In this work, we propose the Gait Recognition Expert with Multi-Focus Fusion-enhanced GaitBase, a hybrid architecture integrating four specialized expert subnetworks—Global-Info Expert, Spatio-Temporal Expert, Local Motion Expert, and Contour Expert—into the backbone GaitBase, which enhances feature extraction and gait recognition accuracy by enabling dynamic adaptation to irregular gait patterns. This advancement on data processing flow significantly enhances the model’s accuracy in gait recognition tasks. We conducted extensive comparative and ablation experiments on the renowned CASIA-B and OU-MVLP datasets, demonstrating the model’s robustness and superiority from various perspectives. Furthermore, through transfer learning tasks on our self-built gait contour dataset of Parkinson’s patients and non-patients, we achieved effective identification of Parkinson’s patients, further validating the model’s effectiveness.

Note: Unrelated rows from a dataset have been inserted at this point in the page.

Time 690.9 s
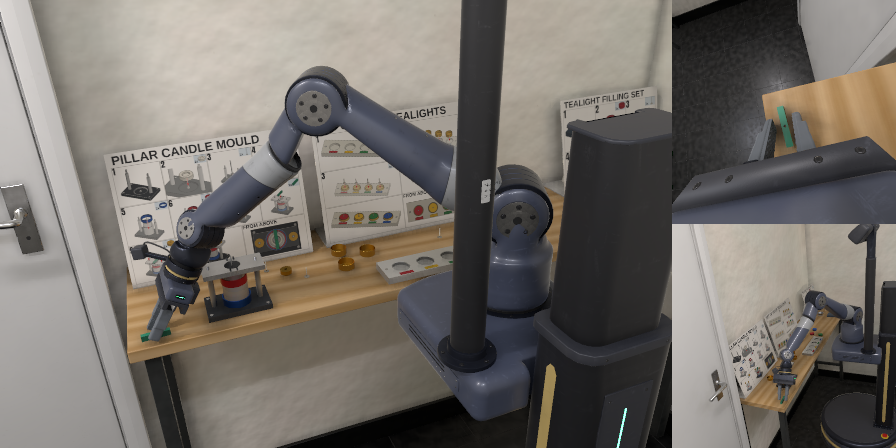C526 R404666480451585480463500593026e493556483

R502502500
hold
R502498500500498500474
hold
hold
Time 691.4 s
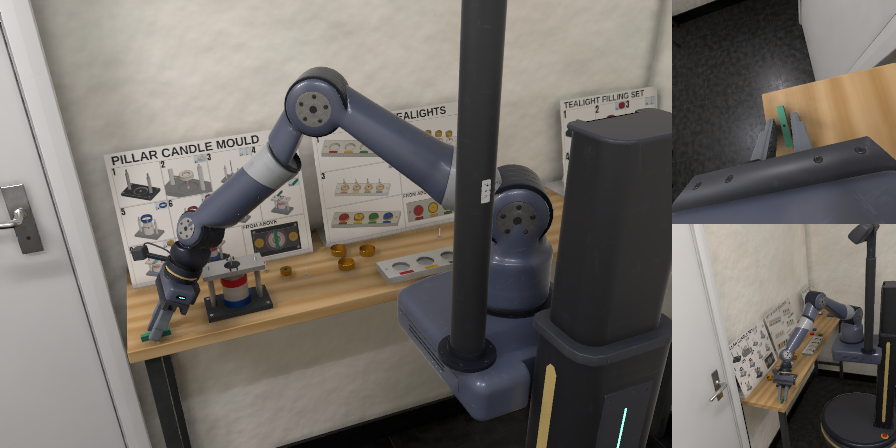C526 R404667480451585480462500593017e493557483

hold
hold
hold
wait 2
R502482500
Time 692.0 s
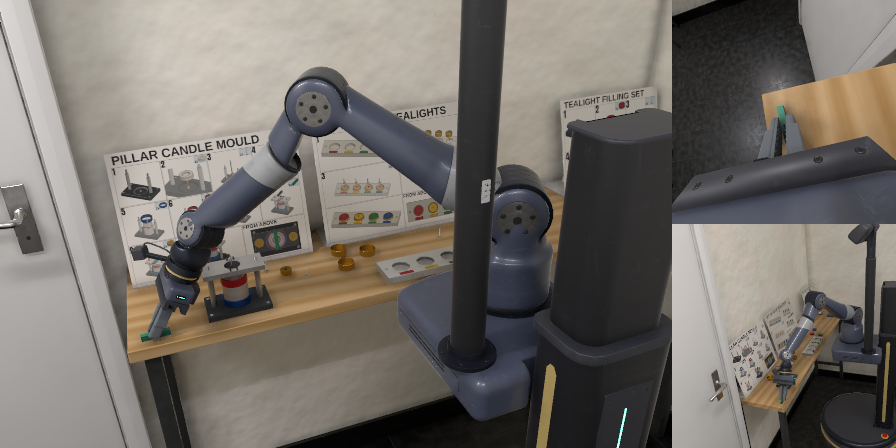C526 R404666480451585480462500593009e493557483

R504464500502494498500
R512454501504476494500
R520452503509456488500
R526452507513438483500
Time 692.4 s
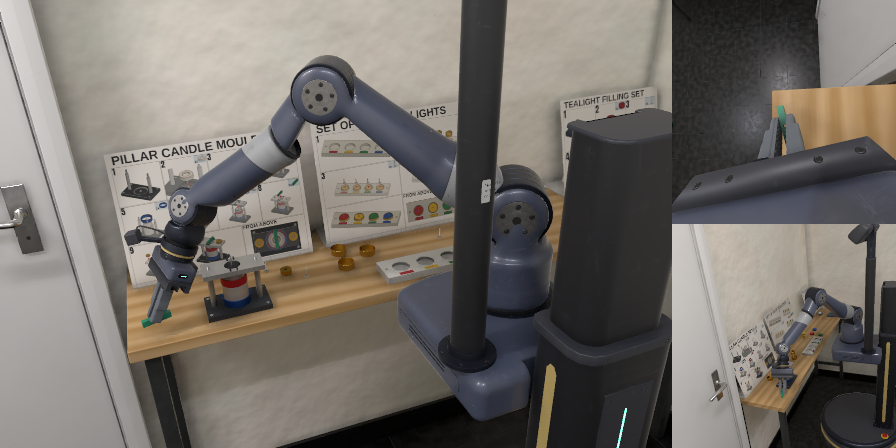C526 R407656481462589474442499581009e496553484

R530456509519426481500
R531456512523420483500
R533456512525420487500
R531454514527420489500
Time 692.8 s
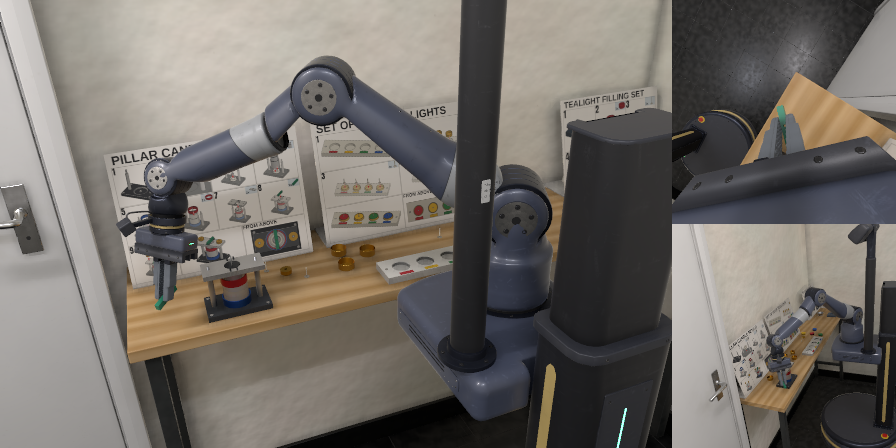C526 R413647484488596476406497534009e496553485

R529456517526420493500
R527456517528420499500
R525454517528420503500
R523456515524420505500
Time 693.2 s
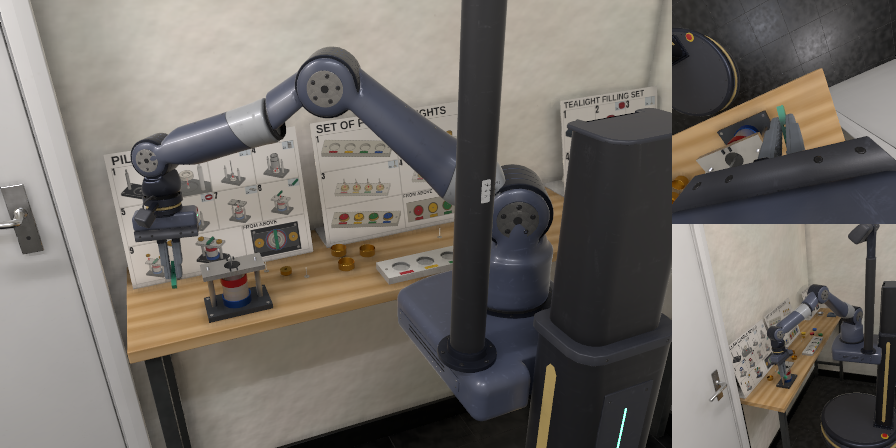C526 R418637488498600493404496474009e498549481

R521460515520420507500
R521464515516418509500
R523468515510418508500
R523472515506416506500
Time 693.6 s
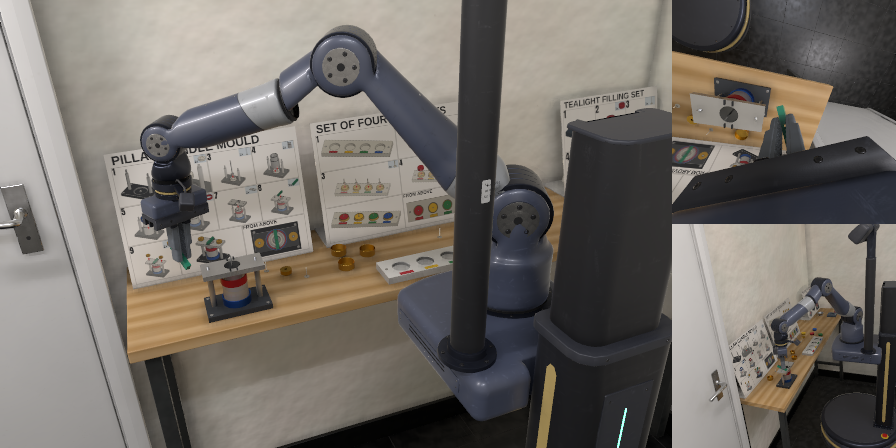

In the forthcoming research endeavors, we intend to compile a comprehensive dataset of gait data encompassing various acquisition angles (e.g., lateral, frontal, and multi-camera synchronous captures) and diverse environmental conditions (such as indoor and outdoor settings, varying ground materials, and different lighting scenarios), which initiative is designed to augment the model’s practical utility, thereby enhancing its capability to navigate the complexities inherent in real-world applications effectively. Additionally, we will investigate the model’s effectiveness in clinical trials and assess its application potential in actual medical settings. This study not only offers a novel technical approach for the automatic diagnosis of Parkinson’s disease but also paves the way for the application of gait recognition technology in other domains.